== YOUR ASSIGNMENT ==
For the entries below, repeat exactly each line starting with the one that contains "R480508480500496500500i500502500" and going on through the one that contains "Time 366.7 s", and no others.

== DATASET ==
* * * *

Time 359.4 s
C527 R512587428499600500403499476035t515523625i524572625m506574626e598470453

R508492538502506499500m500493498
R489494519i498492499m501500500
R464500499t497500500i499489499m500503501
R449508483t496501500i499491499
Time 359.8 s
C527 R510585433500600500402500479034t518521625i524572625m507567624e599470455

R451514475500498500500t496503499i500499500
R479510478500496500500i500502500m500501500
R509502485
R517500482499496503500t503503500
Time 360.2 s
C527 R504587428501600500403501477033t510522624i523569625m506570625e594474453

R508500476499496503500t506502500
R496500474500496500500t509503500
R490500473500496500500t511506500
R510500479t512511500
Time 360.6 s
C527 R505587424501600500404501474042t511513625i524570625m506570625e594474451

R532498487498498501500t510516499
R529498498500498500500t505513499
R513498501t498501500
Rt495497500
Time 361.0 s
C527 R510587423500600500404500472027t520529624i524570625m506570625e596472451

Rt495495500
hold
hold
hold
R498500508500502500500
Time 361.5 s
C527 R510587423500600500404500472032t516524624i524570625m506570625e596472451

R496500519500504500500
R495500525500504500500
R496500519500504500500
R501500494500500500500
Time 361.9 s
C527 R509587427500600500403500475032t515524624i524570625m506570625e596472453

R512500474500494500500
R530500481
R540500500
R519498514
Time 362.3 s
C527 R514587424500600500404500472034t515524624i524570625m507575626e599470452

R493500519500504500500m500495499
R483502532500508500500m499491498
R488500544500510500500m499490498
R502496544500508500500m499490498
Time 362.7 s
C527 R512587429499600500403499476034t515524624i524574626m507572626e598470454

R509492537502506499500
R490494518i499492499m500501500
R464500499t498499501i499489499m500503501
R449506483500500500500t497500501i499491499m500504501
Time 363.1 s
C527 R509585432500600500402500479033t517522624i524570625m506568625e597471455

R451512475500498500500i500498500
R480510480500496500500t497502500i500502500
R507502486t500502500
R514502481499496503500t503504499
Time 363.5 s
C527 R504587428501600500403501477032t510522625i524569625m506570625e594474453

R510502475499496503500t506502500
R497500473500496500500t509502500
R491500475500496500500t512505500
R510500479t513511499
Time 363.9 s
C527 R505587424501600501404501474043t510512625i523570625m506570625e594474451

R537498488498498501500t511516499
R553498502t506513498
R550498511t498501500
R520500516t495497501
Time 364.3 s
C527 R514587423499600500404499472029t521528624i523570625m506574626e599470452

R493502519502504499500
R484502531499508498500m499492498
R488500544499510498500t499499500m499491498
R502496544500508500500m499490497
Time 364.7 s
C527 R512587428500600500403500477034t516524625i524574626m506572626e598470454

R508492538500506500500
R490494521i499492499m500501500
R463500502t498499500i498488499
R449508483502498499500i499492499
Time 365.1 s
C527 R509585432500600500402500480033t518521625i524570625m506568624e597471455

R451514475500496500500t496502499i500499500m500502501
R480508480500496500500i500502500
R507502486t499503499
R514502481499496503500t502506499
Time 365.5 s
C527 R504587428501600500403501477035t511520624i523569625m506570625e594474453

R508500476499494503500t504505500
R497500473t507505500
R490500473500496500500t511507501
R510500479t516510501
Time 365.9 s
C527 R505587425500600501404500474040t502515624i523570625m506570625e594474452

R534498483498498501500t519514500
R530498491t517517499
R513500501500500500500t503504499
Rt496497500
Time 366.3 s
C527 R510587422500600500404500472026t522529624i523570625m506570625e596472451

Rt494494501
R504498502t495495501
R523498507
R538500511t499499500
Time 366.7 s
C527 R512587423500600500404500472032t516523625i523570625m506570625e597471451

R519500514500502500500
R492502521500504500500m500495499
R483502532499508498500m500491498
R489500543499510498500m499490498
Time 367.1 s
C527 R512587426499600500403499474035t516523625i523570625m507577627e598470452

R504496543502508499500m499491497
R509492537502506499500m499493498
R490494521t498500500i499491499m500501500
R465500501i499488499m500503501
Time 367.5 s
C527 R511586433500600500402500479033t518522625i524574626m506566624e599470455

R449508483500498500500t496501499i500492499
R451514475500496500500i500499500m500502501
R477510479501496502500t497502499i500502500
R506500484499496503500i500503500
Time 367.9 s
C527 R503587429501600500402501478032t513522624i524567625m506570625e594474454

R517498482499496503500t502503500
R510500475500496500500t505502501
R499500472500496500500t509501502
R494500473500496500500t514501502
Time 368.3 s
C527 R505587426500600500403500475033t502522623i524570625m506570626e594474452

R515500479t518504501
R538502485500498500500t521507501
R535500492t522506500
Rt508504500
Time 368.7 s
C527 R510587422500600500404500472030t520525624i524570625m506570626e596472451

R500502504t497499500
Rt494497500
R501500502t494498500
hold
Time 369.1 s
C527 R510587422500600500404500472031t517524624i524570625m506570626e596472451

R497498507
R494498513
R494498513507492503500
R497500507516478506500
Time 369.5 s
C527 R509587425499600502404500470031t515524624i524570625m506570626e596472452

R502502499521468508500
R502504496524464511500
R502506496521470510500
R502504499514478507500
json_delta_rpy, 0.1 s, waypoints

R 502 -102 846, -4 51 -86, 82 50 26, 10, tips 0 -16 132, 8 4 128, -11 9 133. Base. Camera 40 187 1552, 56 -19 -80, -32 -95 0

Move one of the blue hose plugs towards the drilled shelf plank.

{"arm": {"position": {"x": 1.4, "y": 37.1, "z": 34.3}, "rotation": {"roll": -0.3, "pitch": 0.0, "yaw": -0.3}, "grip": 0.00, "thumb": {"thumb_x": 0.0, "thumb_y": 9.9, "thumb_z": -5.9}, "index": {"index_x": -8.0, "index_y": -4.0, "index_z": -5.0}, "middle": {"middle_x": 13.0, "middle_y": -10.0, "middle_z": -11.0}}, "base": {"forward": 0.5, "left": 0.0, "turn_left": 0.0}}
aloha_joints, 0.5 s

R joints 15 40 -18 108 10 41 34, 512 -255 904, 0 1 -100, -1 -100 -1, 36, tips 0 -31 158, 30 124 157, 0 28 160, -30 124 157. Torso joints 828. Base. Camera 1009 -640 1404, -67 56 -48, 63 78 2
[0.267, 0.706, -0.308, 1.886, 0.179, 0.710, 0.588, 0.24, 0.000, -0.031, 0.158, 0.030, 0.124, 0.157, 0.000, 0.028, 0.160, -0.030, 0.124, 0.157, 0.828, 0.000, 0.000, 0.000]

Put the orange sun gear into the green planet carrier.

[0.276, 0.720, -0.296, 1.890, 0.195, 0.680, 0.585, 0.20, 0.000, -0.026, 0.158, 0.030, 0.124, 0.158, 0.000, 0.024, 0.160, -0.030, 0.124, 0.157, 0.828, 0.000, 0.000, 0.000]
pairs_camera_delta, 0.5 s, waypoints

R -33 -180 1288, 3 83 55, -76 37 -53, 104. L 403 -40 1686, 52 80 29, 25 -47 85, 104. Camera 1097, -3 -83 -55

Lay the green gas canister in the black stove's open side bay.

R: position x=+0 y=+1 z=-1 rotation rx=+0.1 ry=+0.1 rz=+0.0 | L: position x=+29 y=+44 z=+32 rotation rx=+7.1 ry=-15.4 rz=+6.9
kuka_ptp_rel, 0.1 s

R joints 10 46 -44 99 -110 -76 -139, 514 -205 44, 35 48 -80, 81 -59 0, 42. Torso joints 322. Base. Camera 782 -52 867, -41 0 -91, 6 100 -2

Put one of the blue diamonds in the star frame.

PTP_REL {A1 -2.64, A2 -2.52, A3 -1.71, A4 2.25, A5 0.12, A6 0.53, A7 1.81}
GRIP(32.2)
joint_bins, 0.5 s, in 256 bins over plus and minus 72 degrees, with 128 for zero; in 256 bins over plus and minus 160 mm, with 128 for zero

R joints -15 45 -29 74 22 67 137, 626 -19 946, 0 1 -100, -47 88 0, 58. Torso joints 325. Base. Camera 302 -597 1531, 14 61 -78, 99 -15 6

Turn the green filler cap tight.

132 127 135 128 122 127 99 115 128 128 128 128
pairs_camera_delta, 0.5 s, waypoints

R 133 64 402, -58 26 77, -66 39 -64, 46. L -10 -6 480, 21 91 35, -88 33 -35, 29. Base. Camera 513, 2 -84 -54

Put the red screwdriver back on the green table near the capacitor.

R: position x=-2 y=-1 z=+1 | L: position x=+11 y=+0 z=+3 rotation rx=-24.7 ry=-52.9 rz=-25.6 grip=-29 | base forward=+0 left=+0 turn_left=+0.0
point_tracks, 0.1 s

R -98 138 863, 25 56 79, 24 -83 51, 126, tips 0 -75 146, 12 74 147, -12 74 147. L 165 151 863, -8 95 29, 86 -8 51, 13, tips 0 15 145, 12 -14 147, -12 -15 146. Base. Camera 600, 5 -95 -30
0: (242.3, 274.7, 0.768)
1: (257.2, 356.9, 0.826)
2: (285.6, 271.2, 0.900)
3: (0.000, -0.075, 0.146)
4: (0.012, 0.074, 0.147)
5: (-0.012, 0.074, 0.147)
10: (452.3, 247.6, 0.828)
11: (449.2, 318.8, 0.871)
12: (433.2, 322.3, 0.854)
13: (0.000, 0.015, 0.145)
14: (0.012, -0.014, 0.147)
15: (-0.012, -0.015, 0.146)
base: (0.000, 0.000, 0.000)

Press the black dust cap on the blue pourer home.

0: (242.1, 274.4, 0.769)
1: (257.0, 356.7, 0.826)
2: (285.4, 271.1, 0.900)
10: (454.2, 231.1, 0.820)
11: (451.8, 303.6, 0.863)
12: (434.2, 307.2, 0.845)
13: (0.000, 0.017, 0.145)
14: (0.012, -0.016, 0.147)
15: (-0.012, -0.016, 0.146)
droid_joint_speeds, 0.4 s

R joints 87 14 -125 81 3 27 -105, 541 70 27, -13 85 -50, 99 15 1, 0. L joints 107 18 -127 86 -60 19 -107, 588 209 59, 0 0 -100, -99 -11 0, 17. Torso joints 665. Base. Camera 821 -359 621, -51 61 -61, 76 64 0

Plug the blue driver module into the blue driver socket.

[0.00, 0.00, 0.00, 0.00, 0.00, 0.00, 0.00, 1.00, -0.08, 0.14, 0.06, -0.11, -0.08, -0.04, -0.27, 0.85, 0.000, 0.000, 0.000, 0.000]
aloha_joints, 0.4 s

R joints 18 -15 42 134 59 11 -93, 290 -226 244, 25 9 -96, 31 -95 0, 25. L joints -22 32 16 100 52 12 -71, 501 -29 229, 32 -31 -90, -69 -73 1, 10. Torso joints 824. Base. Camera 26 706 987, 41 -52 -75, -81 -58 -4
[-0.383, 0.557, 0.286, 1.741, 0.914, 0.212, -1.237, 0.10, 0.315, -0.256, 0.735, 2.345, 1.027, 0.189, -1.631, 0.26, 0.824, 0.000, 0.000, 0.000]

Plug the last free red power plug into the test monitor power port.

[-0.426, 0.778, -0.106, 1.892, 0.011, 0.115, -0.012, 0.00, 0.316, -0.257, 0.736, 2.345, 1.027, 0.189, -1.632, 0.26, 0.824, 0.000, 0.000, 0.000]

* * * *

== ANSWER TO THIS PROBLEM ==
R480508480500496500500i500502500
R507502486t499503499
R514502481499496503500t502506499
Time 365.5 s
C527 R504587428501600500403501477035t511520624i523569625m506570625e594474453

R508500476499494503500t504505500
R497500473t507505500
R490500473500496500500t511507501
R510500479t516510501
Time 365.9 s
C527 R505587425500600501404500474040t502515624i523570625m506570625e594474452

R534498483498498501500t519514500
R530498491t517517499
R513500501500500500500t503504499
Rt496497500
Time 366.3 s
C527 R510587422500600500404500472026t522529624i523570625m506570625e596472451

Rt494494501
R504498502t495495501
R523498507
R538500511t499499500
Time 366.7 s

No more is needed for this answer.